Senate nominates co-director, discusses constitutional changes

The student senate confirmed senior Molly Knapp as the co-director of the department of social concerns at a meeting Wednesday.

The senate confirmed Knapp, a commissioner in the department during the fall semester, with zero oppositions and zero abstentions.

Senior and student body president Becca Blais said she nominated Knapp to join the current director, senior Austin Matheny, due to the shifting focus and size of the department.

The department of social concerns is split into two groups to focus on separate topics: global affairs and sustainability. Each group meets separately, and Blais said Knapp has been leading the committee on global affairs with great success, while Matheny has been leading the group on sustainability.

“It was getting a little complicated,” Blais said of the decision to make Knapp a co-director. “Both sides of the department still have a lot of work to do in the last two months in terms of massive programming and policy initiatives.”

Because of the broad scope of the department of social concerns, having two directors will allow the groups to work independently and might allow future senates to split the department into two, Blais said.

“As co-director, Molly will have greater autonomy in leading her department committee,” she said. “The department as one cohesive body will have a greater chance at tackling all of the remaining platform and other items.”

Knapp previously served as an NDVotes dorm representative in Lewis Hall, vice president for the class of 2018’s Sophomore Class Council and a member of the class of 2018’s Freshman Class Council. She is also a student worker at both the Alliance for Catholic Education (ACE) and the International Summer Service Learning Program (ISSLP).

“I have full confidence that Molly and Austin will serve as an incredible team, and that she will fit perfectly within the executive cabinet for the remainder of our term,” Blais said.

Blais read a letter from Matheny in which he also expressed his endorsement of Knapp to be his co-director.

“Within her role, Molly has continuously demonstrated passion for the work that she does and poise in the face of adversity,” Matheny said in the letter.

Last semester, Knapp’s team on the global affairs committee organized the events to raise awareness about the Rohingya refugee crisis, and Matheny said the work would have been impossible without Knapp.

“As a member of the executive cabinet and of student government as a whole, I have been lucky enough to work alongside some of the most passionate … people that this prestigious university has to offer,” Matheny said. “I can say without hestitation that Molly Knapp is one of those people.”

Following Knapp’s confirmation, student union parliamentarian and junior Colin Brankin presented proposed constitutional changes to the student senate.

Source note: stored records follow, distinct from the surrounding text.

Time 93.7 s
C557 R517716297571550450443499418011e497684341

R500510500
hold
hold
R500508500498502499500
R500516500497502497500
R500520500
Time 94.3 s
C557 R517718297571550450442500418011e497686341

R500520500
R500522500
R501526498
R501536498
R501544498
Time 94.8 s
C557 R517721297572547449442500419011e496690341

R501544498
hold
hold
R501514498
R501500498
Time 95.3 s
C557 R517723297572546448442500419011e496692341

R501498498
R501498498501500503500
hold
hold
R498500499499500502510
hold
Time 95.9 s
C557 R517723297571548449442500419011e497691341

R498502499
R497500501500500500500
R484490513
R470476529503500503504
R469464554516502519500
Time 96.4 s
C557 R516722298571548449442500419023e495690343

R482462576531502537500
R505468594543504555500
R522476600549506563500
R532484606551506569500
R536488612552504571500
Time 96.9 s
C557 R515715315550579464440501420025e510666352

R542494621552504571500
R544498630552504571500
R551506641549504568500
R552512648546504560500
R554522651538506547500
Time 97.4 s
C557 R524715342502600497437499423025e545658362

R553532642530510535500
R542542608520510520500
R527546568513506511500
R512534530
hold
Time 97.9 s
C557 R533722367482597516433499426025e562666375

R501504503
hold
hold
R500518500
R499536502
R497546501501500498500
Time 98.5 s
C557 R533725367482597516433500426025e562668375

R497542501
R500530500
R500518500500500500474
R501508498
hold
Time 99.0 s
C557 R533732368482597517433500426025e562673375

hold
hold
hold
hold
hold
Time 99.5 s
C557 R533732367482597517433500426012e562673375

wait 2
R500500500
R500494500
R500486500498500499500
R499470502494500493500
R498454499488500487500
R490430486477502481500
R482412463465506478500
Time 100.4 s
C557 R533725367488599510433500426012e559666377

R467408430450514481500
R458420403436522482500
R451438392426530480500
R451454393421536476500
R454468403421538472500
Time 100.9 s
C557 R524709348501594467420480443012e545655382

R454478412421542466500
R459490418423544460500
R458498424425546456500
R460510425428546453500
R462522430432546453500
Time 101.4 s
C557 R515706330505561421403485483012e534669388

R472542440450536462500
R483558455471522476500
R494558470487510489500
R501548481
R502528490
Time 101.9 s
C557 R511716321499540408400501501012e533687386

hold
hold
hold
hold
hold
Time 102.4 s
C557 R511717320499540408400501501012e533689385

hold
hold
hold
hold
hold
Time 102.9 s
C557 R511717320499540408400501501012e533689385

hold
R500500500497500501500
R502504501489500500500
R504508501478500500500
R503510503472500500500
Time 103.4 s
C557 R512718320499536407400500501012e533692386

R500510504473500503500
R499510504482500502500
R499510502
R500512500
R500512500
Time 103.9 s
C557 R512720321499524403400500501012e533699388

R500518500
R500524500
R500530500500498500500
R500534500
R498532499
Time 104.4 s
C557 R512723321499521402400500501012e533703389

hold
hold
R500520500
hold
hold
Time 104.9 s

The changes reorganize and clarify various articles in the constitution, including instructing future student senates on how to vote on new constitutions, explicitly requiring all nine student union organizations to submit bylaws to the ethics committee and clarifying the quorum — the minimum number of voters to make a proceeding valid — to be two-thirds in any student government vote.

“There are essentially zero content changes, with the exception of one point of clarification,” Brankin said. “Everything is just reorganizing it for the sake of reading it and so it flows well together.”

The changes reiterate that the student union secretary must post the minutes, agenda and resolutions of each meeting on the website. Another edit clarifies that, given certain offenses, any position holder in the student union can be impeached.

Brankin also noted the upcoming student senate elections and brought the senators’ attention to the addition of a “For Prospective Senators” tab on the student government website.

The site includes information about who can be a senator, what senate does and the meaning of senatorial committees. The website also has links to the constitution, the Judicial Council website and embeds the Parliamentary Procedure and Senate Rules Guidebook.

Brankin and judicial council president and senior Matt Ross will be holding a prospective senator information session Feb. 13 to provide interested students with more information about senate. The session will be held at 7 p.m. in the Montgomery Auditorium of the LaFortune Student Center.